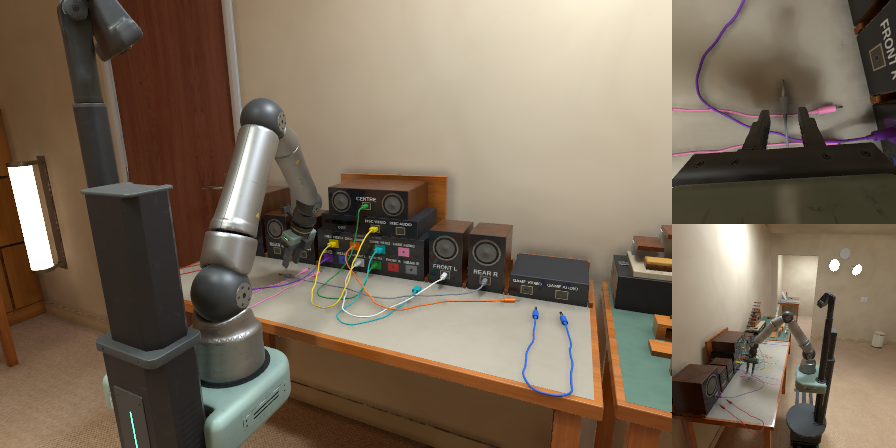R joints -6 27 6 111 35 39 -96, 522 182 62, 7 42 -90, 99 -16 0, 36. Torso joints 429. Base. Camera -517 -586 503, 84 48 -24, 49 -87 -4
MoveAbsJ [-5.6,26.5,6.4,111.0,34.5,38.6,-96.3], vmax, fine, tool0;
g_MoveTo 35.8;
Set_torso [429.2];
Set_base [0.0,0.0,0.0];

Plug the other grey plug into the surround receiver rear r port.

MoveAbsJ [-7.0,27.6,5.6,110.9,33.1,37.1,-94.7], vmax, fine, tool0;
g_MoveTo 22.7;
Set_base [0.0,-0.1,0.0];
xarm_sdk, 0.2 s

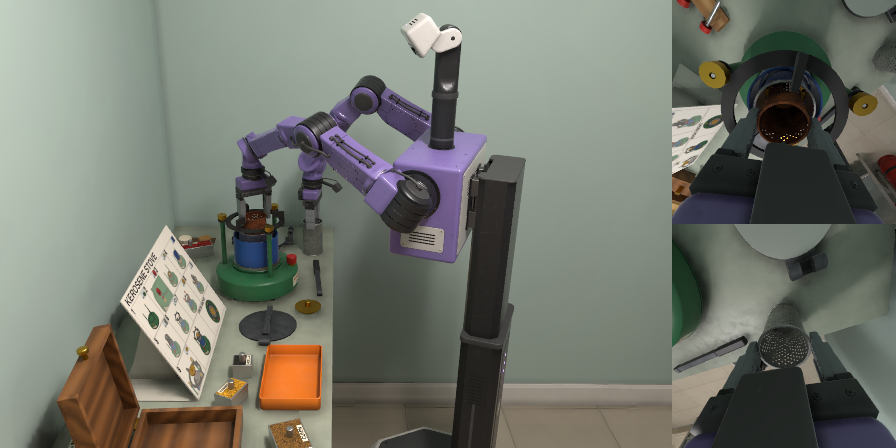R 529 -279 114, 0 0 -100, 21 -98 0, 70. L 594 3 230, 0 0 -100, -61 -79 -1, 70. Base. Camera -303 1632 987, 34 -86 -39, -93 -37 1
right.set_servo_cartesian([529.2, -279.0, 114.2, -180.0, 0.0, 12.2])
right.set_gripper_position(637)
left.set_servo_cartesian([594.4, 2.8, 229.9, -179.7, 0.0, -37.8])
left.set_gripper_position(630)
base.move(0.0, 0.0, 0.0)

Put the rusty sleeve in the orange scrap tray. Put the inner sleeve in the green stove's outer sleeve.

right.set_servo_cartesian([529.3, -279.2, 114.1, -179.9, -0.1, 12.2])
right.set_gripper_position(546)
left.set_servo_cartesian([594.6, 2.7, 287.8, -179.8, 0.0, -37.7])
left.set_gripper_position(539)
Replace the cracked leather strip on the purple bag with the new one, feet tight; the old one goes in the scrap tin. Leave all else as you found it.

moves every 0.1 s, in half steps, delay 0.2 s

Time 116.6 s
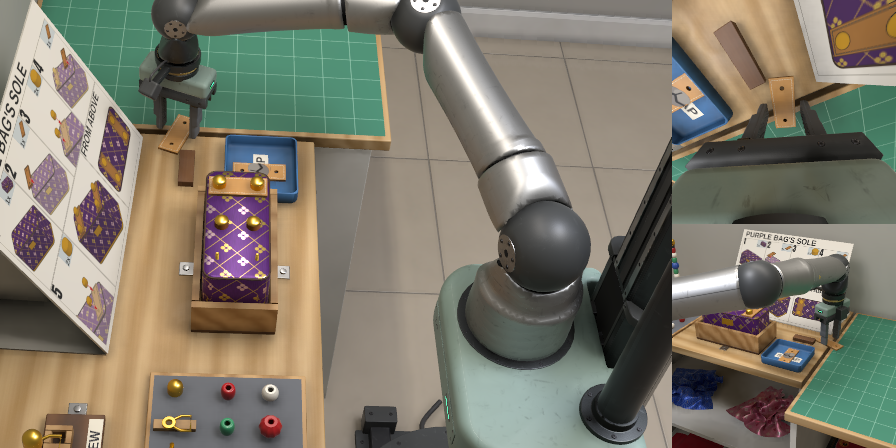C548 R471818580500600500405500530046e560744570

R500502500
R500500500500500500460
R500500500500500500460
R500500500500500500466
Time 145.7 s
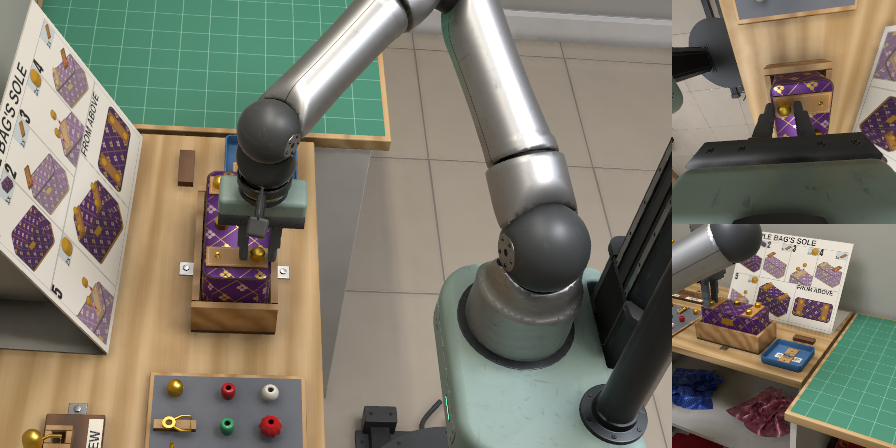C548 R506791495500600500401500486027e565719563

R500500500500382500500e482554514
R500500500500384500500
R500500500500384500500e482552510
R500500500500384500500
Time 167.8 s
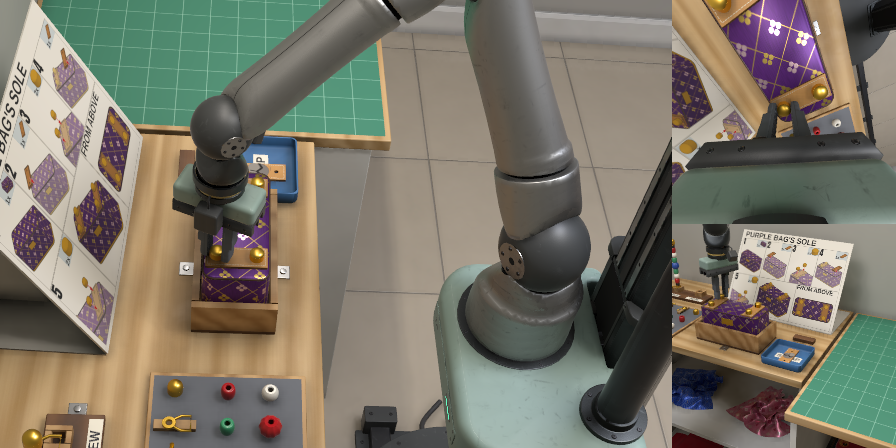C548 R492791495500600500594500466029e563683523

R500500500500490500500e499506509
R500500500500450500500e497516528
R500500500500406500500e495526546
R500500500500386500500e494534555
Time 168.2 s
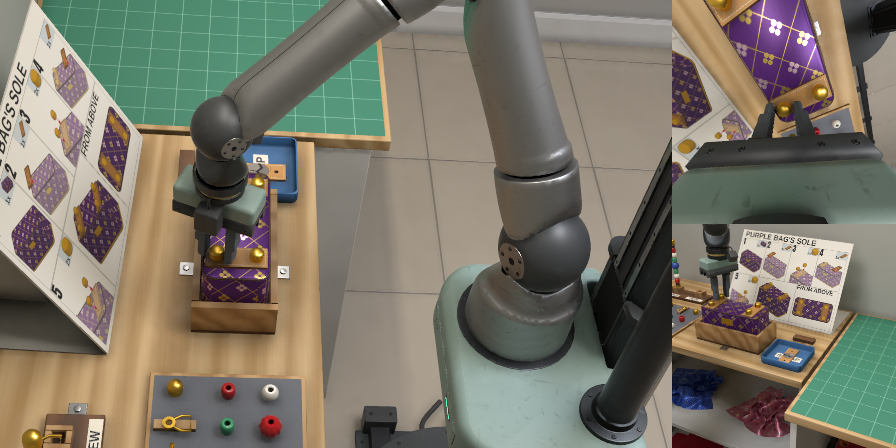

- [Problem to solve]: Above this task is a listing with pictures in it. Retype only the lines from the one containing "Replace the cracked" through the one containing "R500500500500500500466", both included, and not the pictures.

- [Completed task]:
Replace the cracked leather strip on the purple bag with the new one, feet tight; the old one goes in the scrap tin. Leave all else as you found it.

moves every 0.1 s, in half steps, delay 0.2 s

Time 116.6 s
C548 R471818580500600500405500530046e560744570

R500502500
R500500500500500500460
R500500500500500500460
R500500500500500500466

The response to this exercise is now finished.